Demand for energy biomass is growing fast, said Laercio Couto, a retired professor from a state university – who now works as a consultant for large companies.

Europe and Japan are signing long-term contracts for importing millions of tons of biomass in pellets, to replace fossil fuels, he said.

One large Brazilian pulp company, for example, is planting eucalyptus trees in Maranhão to meet the demand, making use of its experience in the monoculture tree plantations to expand its business into the field of energy, Couto noted.

The retired professor has developed a technology for the intensive planting of eucalyptus, to cater to the needs of the growing bioenergy market.

In response to the demand for biomass, a sugar cane genetic improvement company in São Paulo is now trying to develop varieties that produce more fibre and less sucrose – running counter to past research.

It is difficult to escape the bioenergy fever.

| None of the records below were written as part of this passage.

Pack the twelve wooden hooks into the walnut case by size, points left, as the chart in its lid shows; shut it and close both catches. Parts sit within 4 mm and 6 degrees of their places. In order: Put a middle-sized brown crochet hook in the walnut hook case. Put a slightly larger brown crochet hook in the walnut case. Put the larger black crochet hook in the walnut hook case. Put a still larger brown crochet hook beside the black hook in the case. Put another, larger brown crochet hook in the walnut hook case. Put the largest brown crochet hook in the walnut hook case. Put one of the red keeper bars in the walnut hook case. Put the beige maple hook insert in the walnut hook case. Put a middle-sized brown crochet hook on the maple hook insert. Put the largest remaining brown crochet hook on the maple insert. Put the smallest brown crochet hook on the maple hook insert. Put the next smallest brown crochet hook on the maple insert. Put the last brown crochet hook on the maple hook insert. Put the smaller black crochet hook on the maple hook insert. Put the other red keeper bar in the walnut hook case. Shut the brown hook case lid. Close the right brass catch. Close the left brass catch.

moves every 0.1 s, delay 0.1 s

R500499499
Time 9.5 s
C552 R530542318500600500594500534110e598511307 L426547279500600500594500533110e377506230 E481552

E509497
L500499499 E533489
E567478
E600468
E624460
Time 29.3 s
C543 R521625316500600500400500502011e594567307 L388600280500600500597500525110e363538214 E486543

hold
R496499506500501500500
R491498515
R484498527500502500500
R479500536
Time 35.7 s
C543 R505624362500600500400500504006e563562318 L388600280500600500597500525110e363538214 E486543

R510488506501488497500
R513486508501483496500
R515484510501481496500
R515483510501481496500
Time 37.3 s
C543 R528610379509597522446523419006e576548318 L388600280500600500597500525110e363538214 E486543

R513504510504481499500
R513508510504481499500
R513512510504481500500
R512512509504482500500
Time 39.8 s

Babassu palm trees grow on 185,000 square km of land in four Brazilian states, an area equivalent to half of the territory of Japan. The trees are most heavily concentrated in the south of Maranhão, in the transition zone between Brazil’s semiarid northeast and the Amazon rainforest.

They proliferate and become dominant in deforested areas, because they grow faster in shade-free places. Thus, harvesting the babassu coconuts is more similar to farming than other activities involving more widely dispersed wild-growing trees or vegetation, such as rubber-tapping in the Amazon jungle.

The challenge is to incorporate the quebradeiras into larger-scale mechanised harvesting systems, enabling them to benefit from a leap in productivity and profits as the bioenergy industry grows.